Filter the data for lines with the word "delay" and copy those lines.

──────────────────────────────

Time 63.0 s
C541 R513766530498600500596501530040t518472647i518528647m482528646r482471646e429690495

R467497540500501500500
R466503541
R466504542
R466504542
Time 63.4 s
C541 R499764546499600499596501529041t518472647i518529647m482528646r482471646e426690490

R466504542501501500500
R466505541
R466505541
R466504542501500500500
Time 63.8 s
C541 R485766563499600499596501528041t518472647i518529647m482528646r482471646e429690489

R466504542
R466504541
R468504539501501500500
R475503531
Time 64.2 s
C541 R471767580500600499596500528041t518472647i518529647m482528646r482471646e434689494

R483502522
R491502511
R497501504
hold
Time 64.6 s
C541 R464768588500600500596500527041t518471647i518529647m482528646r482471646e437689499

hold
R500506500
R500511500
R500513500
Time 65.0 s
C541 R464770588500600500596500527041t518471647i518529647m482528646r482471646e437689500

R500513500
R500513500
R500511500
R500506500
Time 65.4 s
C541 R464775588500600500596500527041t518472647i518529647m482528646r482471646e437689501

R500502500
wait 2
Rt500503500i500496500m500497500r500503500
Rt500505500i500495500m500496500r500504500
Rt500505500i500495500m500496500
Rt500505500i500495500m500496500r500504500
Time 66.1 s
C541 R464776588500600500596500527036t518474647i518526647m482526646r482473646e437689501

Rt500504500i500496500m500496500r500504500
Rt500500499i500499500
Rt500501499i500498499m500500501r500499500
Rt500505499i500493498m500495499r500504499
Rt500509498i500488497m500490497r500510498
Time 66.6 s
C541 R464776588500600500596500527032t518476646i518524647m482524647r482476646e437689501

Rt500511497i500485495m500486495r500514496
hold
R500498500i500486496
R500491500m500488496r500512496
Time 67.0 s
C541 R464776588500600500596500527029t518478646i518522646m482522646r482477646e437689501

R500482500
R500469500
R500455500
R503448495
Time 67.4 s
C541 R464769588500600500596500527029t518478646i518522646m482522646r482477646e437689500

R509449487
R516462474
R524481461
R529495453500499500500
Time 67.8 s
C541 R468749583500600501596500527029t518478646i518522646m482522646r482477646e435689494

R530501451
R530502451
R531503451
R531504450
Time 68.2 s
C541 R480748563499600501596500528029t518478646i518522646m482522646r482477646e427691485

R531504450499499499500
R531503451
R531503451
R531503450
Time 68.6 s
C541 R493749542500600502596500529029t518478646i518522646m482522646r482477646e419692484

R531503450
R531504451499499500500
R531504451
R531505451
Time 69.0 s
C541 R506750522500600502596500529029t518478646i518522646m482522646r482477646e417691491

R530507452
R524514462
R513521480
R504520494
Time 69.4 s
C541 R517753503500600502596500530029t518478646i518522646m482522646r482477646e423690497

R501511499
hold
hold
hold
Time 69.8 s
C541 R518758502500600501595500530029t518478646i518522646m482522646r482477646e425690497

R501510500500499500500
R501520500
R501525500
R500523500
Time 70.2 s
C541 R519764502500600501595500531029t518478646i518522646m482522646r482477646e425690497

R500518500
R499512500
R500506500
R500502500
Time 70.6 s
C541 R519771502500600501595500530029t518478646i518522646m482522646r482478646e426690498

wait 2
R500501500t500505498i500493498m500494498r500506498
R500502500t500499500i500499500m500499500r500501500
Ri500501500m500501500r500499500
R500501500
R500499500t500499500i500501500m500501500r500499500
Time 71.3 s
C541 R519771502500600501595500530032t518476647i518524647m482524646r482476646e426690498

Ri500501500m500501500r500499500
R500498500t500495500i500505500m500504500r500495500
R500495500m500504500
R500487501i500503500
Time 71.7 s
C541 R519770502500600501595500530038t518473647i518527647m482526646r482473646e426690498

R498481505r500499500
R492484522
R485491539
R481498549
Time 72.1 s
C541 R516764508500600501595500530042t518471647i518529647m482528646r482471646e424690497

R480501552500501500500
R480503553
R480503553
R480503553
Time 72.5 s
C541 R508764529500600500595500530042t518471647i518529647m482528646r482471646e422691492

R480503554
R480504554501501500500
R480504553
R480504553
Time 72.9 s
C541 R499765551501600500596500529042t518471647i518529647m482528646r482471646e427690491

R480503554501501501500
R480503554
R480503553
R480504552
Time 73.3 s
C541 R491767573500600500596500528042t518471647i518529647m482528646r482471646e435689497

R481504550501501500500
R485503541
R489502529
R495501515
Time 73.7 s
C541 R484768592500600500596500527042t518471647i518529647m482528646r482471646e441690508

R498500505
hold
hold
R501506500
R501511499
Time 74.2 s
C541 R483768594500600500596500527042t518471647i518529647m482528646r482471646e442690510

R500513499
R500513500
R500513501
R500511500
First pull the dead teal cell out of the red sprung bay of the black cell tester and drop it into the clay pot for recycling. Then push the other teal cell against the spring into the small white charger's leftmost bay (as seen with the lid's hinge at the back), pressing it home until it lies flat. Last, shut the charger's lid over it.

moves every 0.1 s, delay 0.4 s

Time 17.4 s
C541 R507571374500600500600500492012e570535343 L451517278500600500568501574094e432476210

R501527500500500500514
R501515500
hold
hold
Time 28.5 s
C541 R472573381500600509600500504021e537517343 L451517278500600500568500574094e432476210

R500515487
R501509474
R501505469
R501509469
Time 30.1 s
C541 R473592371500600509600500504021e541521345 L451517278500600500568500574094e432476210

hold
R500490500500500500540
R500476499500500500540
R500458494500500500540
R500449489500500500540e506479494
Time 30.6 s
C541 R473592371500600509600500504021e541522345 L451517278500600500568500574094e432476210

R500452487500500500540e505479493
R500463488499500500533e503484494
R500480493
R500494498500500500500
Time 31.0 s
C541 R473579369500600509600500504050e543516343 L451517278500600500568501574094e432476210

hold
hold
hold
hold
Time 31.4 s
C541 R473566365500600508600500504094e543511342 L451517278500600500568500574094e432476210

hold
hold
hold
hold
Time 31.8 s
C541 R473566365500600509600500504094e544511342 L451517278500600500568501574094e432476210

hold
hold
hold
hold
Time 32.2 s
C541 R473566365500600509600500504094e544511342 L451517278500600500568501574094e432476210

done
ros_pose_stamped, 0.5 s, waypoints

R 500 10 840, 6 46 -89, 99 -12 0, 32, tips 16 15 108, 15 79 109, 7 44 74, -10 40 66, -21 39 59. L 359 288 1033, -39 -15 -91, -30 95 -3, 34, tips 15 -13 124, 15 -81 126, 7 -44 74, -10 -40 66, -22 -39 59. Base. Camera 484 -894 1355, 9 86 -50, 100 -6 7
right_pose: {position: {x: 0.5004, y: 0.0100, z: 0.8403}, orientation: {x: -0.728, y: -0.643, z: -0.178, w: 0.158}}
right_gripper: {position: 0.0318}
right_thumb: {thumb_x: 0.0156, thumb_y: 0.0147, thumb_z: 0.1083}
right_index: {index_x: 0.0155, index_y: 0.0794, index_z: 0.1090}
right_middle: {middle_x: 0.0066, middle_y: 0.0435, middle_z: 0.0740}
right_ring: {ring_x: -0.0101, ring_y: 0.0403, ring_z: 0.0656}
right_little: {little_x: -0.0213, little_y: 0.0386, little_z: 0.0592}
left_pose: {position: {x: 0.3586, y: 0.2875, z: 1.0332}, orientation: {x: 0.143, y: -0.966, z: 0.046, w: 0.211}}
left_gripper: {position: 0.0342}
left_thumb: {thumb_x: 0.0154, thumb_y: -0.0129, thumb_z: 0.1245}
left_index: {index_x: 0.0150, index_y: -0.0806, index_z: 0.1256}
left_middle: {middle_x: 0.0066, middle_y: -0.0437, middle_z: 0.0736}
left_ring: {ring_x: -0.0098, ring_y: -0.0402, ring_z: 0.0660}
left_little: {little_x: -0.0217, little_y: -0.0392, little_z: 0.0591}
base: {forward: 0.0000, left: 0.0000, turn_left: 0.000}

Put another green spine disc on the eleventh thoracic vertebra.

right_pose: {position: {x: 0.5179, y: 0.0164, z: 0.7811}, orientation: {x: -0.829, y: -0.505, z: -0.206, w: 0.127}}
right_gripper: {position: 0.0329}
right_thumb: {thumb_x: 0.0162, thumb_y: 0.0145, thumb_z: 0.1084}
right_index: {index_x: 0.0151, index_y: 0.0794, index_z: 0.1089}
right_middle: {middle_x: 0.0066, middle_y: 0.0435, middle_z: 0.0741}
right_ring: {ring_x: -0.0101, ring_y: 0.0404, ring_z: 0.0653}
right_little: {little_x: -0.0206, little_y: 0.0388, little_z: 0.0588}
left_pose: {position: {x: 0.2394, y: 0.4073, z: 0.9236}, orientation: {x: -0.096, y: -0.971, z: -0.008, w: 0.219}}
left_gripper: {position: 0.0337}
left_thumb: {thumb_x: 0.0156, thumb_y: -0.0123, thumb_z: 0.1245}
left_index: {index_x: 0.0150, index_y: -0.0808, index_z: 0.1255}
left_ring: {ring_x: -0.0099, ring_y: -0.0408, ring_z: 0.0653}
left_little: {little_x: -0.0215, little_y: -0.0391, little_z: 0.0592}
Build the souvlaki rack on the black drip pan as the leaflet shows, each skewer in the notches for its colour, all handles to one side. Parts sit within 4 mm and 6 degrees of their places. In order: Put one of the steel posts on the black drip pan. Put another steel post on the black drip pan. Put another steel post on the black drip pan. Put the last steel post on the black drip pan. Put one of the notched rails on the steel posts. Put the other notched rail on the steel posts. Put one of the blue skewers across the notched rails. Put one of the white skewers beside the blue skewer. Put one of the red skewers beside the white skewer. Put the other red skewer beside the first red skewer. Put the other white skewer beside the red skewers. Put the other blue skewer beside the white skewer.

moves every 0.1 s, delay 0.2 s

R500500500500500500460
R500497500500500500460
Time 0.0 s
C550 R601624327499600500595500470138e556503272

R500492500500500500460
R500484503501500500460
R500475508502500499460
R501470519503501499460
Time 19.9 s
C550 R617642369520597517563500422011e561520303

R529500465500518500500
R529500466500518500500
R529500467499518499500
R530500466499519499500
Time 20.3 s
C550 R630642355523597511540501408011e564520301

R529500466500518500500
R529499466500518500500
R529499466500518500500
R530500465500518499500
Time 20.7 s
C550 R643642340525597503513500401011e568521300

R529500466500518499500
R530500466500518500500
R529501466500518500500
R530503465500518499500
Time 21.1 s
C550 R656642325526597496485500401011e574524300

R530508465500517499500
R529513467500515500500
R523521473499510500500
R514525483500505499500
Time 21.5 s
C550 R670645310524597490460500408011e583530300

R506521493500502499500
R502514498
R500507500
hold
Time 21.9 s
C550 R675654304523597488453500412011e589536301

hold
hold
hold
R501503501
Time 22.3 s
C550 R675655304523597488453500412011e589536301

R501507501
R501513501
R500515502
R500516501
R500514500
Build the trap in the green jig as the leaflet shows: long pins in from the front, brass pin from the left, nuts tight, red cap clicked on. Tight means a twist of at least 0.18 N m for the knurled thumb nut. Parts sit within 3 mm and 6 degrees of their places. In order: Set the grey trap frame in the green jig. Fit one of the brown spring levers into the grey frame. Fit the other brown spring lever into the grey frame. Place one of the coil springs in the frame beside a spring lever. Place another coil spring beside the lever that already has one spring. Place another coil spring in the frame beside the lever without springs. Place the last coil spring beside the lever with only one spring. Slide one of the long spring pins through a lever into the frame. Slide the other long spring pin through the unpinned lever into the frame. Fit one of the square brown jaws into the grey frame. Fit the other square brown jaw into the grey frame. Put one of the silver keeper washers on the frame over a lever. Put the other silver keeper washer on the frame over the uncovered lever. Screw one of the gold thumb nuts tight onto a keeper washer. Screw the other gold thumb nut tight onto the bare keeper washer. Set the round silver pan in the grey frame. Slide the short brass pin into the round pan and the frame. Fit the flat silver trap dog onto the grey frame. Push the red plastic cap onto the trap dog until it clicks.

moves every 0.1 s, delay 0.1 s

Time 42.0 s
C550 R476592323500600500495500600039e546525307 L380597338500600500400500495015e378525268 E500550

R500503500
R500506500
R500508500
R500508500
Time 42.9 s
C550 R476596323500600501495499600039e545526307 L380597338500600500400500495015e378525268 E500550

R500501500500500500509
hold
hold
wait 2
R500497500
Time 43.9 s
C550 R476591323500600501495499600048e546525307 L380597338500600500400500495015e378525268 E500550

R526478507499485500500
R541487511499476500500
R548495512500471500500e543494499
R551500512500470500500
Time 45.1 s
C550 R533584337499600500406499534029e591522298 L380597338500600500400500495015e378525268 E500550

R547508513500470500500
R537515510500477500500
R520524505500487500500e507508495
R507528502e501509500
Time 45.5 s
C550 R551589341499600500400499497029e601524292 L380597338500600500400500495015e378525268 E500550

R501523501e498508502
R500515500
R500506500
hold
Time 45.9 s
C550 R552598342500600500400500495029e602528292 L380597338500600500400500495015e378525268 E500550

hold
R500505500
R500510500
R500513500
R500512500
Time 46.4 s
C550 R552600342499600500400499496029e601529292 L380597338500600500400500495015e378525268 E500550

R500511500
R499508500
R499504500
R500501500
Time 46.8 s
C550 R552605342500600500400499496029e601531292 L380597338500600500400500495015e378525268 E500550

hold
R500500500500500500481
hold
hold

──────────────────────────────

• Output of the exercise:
moves every 0.1 s, delay 0.4 s
moves every 0.1 s, delay 0.2 s
moves every 0.1 s, delay 0.1 s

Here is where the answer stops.